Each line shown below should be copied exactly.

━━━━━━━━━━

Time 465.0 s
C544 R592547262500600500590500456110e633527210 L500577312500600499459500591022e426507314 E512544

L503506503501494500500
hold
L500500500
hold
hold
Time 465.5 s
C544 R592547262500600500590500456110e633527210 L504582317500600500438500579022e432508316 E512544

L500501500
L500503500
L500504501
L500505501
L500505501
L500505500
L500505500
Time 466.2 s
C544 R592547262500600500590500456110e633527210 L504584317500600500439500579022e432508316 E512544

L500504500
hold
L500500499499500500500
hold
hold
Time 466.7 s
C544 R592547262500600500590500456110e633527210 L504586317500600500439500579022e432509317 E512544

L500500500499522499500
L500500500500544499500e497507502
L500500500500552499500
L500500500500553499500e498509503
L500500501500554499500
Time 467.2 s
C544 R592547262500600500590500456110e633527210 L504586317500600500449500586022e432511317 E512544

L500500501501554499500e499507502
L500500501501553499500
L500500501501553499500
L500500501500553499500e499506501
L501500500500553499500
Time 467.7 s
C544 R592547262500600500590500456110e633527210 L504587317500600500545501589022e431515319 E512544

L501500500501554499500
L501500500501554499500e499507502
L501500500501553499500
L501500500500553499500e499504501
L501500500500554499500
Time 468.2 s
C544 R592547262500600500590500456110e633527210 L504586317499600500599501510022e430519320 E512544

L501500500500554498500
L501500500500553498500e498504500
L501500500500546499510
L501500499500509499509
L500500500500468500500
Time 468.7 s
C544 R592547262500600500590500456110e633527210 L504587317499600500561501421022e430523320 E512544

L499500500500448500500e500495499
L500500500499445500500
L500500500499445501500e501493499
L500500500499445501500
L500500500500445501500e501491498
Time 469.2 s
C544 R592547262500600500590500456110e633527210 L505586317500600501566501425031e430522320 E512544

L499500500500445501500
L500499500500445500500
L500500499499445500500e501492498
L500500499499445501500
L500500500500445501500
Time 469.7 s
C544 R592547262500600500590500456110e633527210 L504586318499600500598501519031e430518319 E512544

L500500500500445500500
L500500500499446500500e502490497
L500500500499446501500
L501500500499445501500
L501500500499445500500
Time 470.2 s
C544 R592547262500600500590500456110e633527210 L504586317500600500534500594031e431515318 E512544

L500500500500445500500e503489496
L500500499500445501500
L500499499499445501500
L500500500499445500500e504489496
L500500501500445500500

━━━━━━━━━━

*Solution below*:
Time 465.0 s
C544 R592547262500600500590500456110e633527210 L500577312500600499459500591022e426507314 E512544

L503506503501494500500
hold
L500500500
hold
hold
Time 465.5 s
C544 R592547262500600500590500456110e633527210 L504582317500600500438500579022e432508316 E512544

L500501500
L500503500
L500504501
L500505501
L500505501
L500505500
L500505500
Time 466.2 s
C544 R592547262500600500590500456110e633527210 L504584317500600500439500579022e432508316 E512544

L500504500
hold
L500500499499500500500
hold
hold
Time 466.7 s
C544 R592547262500600500590500456110e633527210 L504586317500600500439500579022e432509317 E512544

L500500500499522499500
L500500500500544499500e497507502
L500500500500552499500
L500500500500553499500e498509503
L500500501500554499500
Time 467.2 s
C544 R592547262500600500590500456110e633527210 L504586317500600500449500586022e432511317 E512544

L500500501501554499500e499507502
L500500501501553499500
L500500501501553499500
L500500501500553499500e499506501
L501500500500553499500
Time 467.7 s
C544 R592547262500600500590500456110e633527210 L504587317500600500545501589022e431515319 E512544

L501500500501554499500
L501500500501554499500e499507502
L501500500501553499500
L501500500500553499500e499504501
L501500500500554499500
Time 468.2 s
C544 R592547262500600500590500456110e633527210 L504586317499600500599501510022e430519320 E512544

L501500500500554498500
L501500500500553498500e498504500
L501500500500546499510
L501500499500509499509
L500500500500468500500
Time 468.7 s
C544 R592547262500600500590500456110e633527210 L504587317499600500561501421022e430523320 E512544

L499500500500448500500e500495499
L500500500499445500500
L500500500499445501500e501493499
L500500500499445501500
L500500500500445501500e501491498
Time 469.2 s
C544 R592547262500600500590500456110e633527210 L505586317500600501566501425031e430522320 E512544

L499500500500445501500
L500499500500445500500
L500500499499445500500e501492498
L500500499499445501500
L500500500500445501500
Time 469.7 s
C544 R592547262500600500590500456110e633527210 L504586318499600500598501519031e430518319 E512544

L500500500500445500500
L500500500499446500500e502490497
L500500500499446501500
L501500500499445501500
L501500500499445500500
Time 470.2 s
C544 R592547262500600500590500456110e633527210 L504586317500600500534500594031e431515318 E512544

L500500500500445500500e503489496
L500500499500445501500
L500499499499445501500
L500500500499445500500e504489496
L500500501500445500500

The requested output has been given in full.